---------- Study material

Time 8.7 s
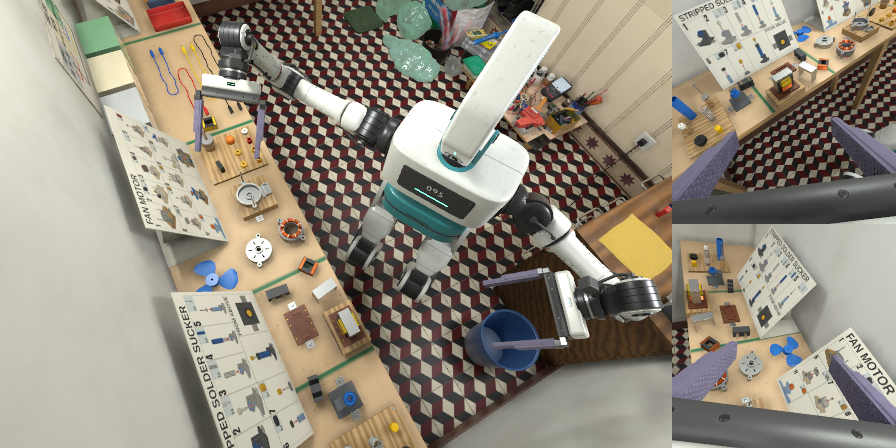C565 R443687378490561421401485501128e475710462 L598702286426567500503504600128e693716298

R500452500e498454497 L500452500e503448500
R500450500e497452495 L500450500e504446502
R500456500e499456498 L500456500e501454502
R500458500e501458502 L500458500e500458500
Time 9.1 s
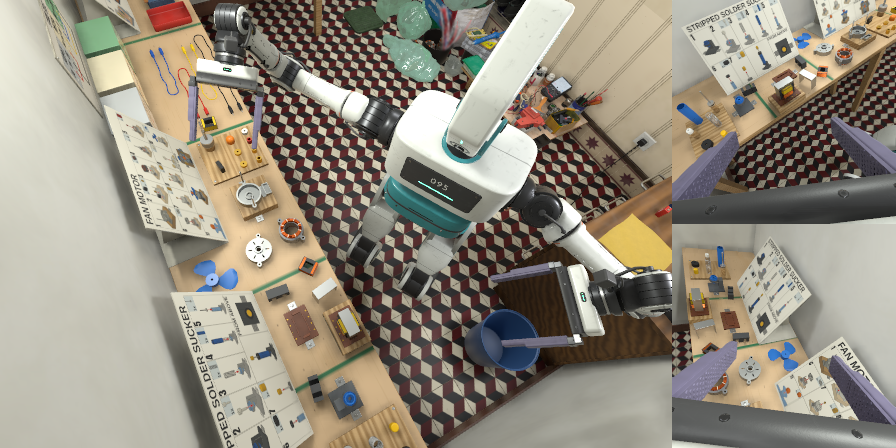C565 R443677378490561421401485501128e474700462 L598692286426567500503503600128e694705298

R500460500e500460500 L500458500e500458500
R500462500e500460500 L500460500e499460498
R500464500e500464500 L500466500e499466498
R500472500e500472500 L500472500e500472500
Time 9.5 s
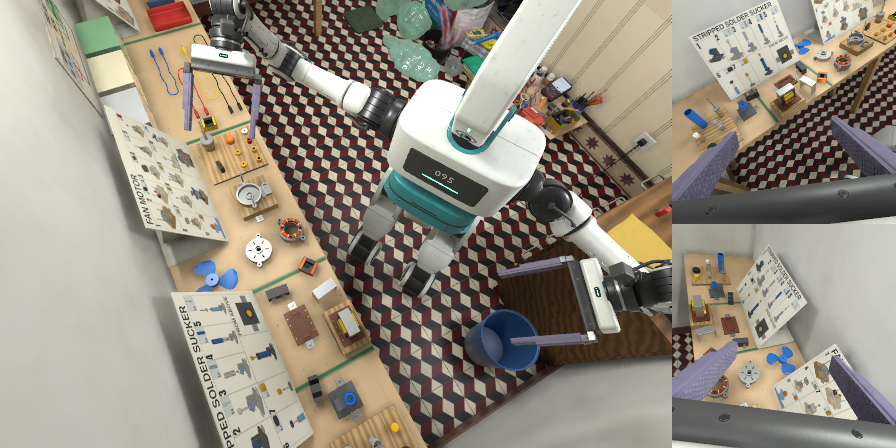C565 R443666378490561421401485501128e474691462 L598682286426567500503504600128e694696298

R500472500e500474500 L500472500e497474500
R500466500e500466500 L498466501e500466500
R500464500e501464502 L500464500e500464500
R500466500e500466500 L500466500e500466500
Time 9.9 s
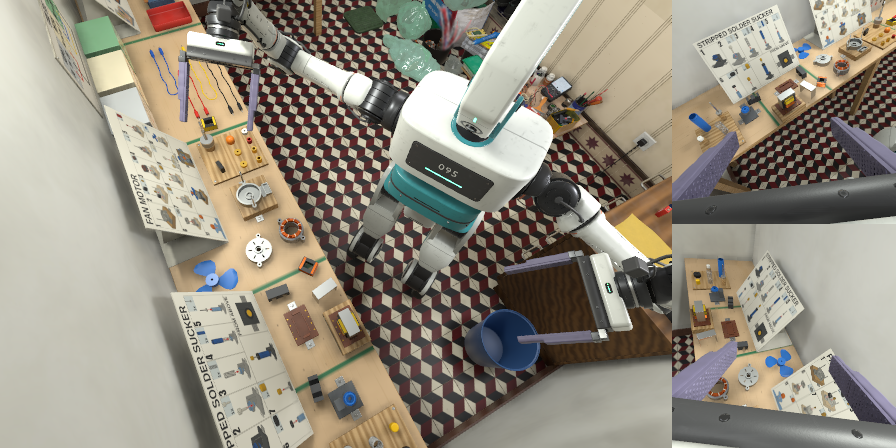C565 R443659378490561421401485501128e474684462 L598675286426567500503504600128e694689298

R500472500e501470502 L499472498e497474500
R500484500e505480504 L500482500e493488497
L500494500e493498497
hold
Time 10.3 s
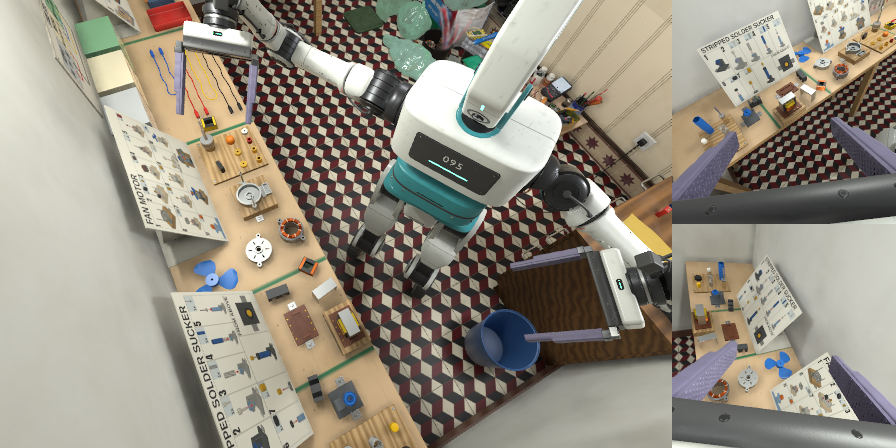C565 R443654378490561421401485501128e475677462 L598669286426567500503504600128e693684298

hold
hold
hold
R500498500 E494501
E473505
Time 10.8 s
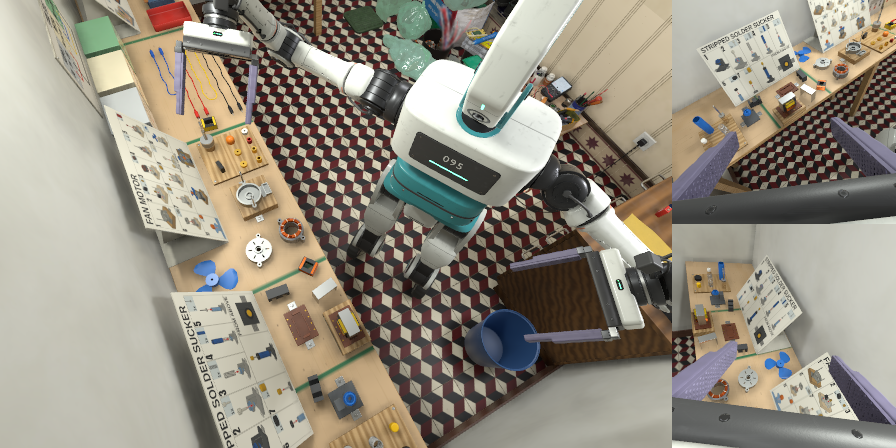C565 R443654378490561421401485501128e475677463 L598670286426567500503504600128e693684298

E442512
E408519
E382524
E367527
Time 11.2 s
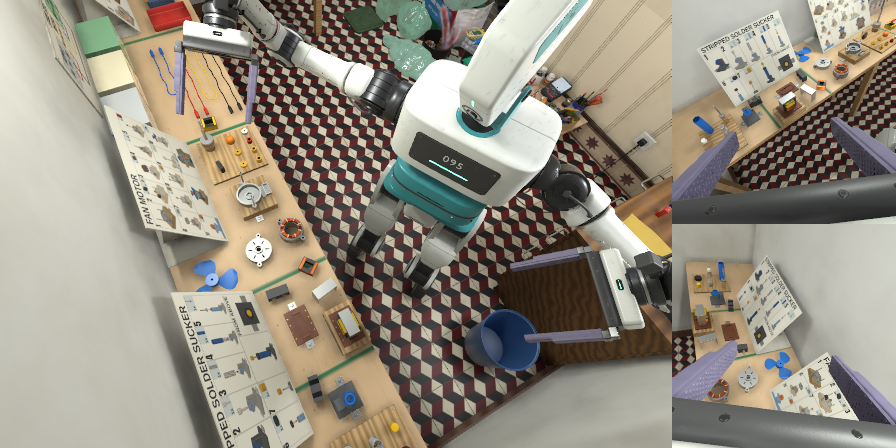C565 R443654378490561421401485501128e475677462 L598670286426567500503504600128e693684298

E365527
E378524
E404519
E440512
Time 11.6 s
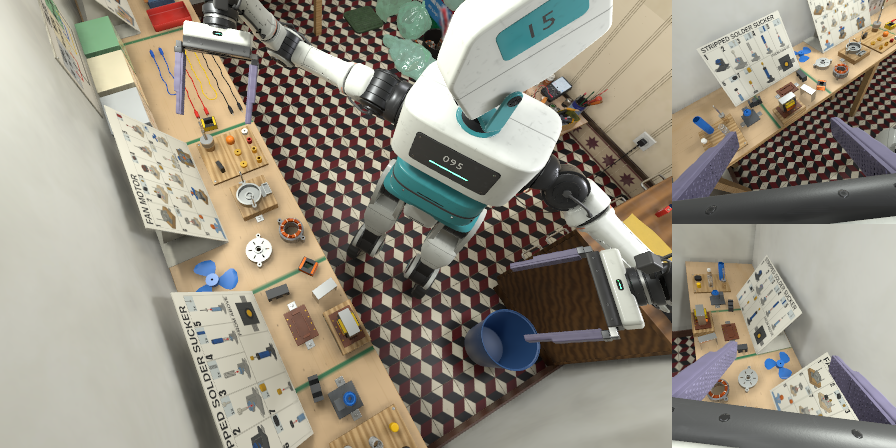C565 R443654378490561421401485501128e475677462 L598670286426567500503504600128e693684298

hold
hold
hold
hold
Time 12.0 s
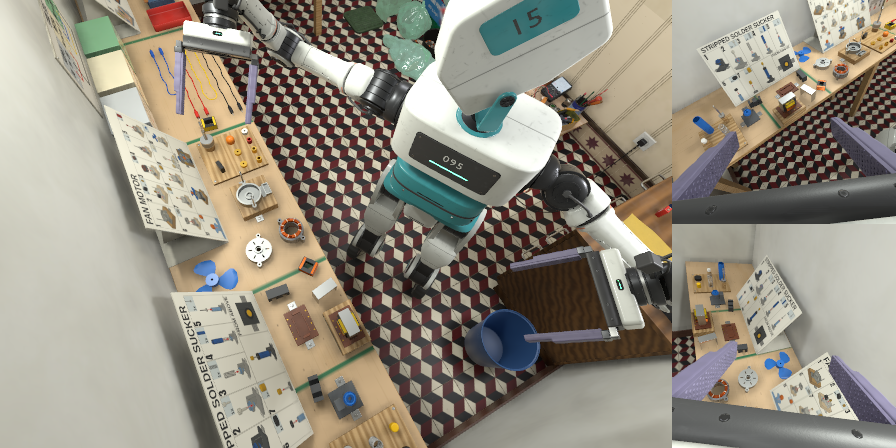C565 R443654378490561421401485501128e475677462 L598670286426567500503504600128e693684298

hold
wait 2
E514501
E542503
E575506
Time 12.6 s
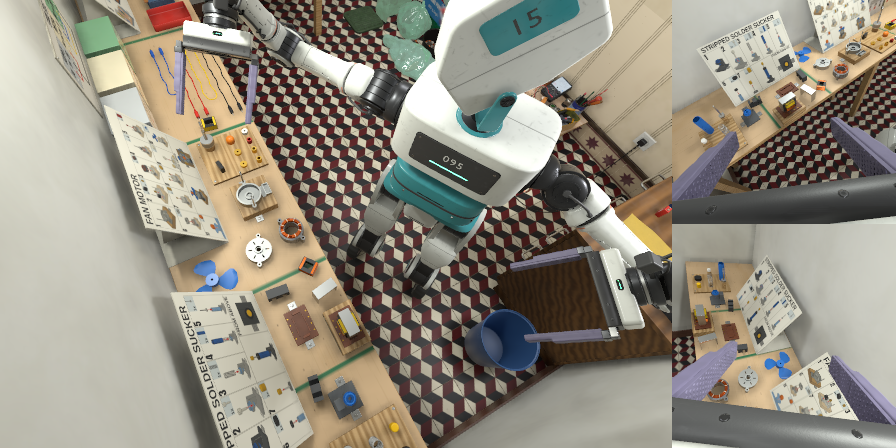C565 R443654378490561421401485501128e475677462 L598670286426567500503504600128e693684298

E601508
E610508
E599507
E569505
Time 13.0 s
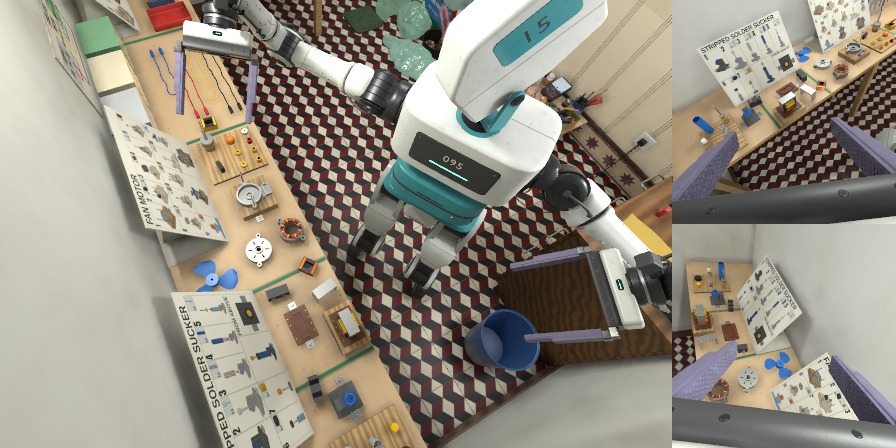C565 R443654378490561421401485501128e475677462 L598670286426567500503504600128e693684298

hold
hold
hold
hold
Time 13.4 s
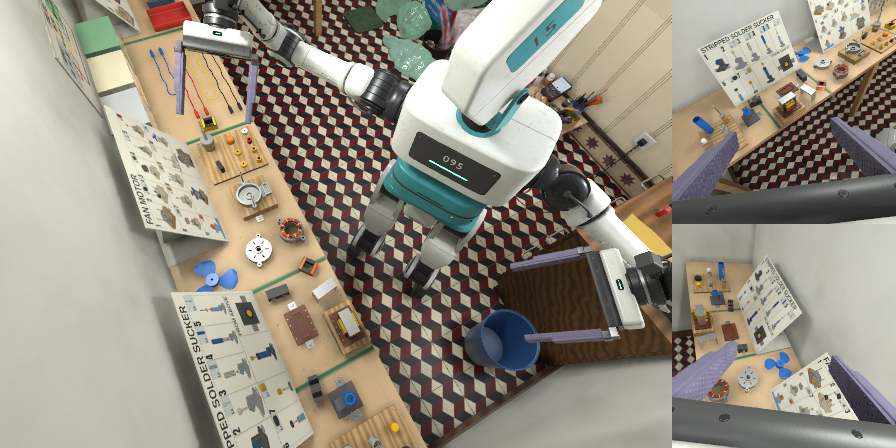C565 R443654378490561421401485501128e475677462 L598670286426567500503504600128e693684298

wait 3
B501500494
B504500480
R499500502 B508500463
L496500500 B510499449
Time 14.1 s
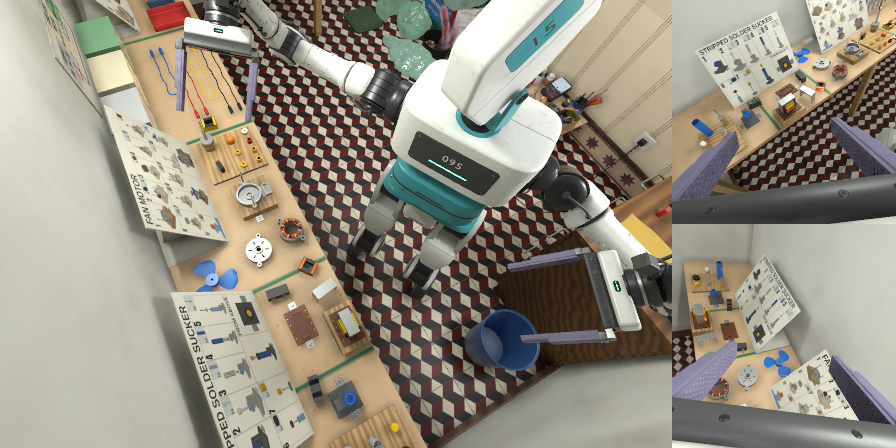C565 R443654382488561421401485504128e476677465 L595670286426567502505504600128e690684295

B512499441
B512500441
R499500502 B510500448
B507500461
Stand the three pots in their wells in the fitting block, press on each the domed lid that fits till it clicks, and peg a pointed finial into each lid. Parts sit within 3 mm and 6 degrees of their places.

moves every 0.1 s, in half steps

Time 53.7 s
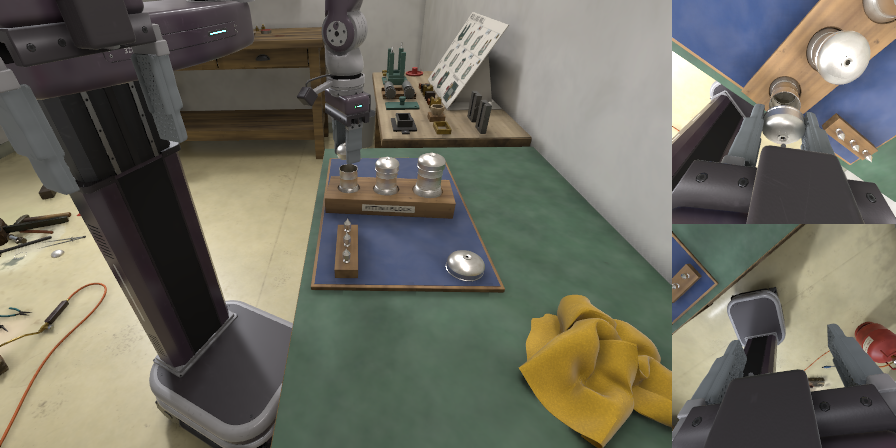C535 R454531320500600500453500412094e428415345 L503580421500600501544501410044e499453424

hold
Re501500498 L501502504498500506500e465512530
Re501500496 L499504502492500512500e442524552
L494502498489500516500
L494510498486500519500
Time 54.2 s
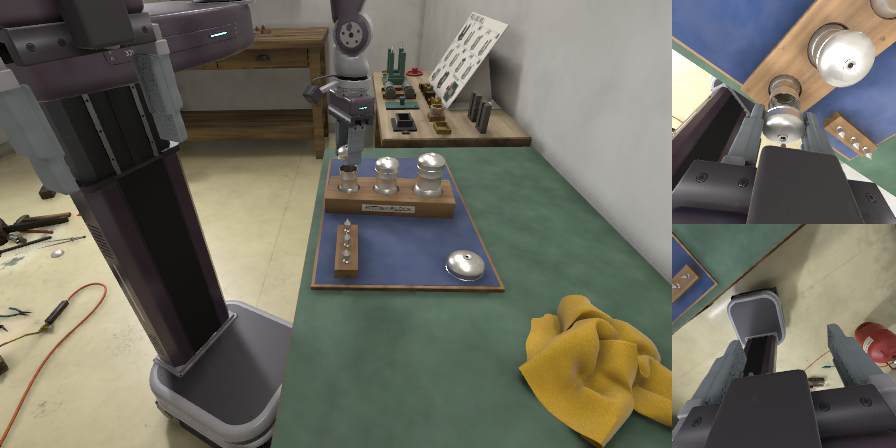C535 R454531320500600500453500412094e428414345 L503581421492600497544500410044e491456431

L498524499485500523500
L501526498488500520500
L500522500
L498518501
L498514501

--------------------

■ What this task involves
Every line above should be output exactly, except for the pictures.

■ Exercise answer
Time 8.7 s
C565 R443687378490561421401485501128e475710462 L598702286426567500503504600128e693716298

R500452500e498454497 L500452500e503448500
R500450500e497452495 L500450500e504446502
R500456500e499456498 L500456500e501454502
R500458500e501458502 L500458500e500458500
Time 9.1 s
C565 R443677378490561421401485501128e474700462 L598692286426567500503503600128e694705298

R500460500e500460500 L500458500e500458500
R500462500e500460500 L500460500e499460498
R500464500e500464500 L500466500e499466498
R500472500e500472500 L500472500e500472500
Time 9.5 s
C565 R443666378490561421401485501128e474691462 L598682286426567500503504600128e694696298

R500472500e500474500 L500472500e497474500
R500466500e500466500 L498466501e500466500
R500464500e501464502 L500464500e500464500
R500466500e500466500 L500466500e500466500
Time 9.9 s
C565 R443659378490561421401485501128e474684462 L598675286426567500503504600128e694689298

R500472500e501470502 L499472498e497474500
R500484500e505480504 L500482500e493488497
L500494500e493498497
hold
Time 10.3 s
C565 R443654378490561421401485501128e475677462 L598669286426567500503504600128e693684298

hold
hold
hold
R500498500 E494501
E473505
Time 10.8 s
C565 R443654378490561421401485501128e475677463 L598670286426567500503504600128e693684298

E442512
E408519
E382524
E367527
Time 11.2 s
C565 R443654378490561421401485501128e475677462 L598670286426567500503504600128e693684298

E365527
E378524
E404519
E440512
Time 11.6 s
C565 R443654378490561421401485501128e475677462 L598670286426567500503504600128e693684298

hold
hold
hold
hold
Time 12.0 s
C565 R443654378490561421401485501128e475677462 L598670286426567500503504600128e693684298

hold
wait 2
E514501
E542503
E575506
Time 12.6 s
C565 R443654378490561421401485501128e475677462 L598670286426567500503504600128e693684298

E601508
E610508
E599507
E569505
Time 13.0 s
C565 R443654378490561421401485501128e475677462 L598670286426567500503504600128e693684298

hold
hold
hold
hold
Time 13.4 s
C565 R443654378490561421401485501128e475677462 L598670286426567500503504600128e693684298

wait 3
B501500494
B504500480
R499500502 B508500463
L496500500 B510499449
Time 14.1 s
C565 R443654382488561421401485504128e476677465 L595670286426567502505504600128e690684295

B512499441
B512500441
R499500502 B510500448
B507500461
Stand the three pots in their wells in the fitting block, press on each the domed lid that fits till it clicks, and peg a pointed finial into each lid. Parts sit within 3 mm and 6 degrees of their places.

moves every 0.1 s, in half steps

Time 53.7 s
C535 R454531320500600500453500412094e428415345 L503580421500600501544501410044e499453424

hold
Re501500498 L501502504498500506500e465512530
Re501500496 L499504502492500512500e442524552
L494502498489500516500
L494510498486500519500
Time 54.2 s
C535 R454531320500600500453500412094e428414345 L503581421492600497544500410044e491456431

L498524499485500523500
L501526498488500520500
L500522500
L498518501
L498514501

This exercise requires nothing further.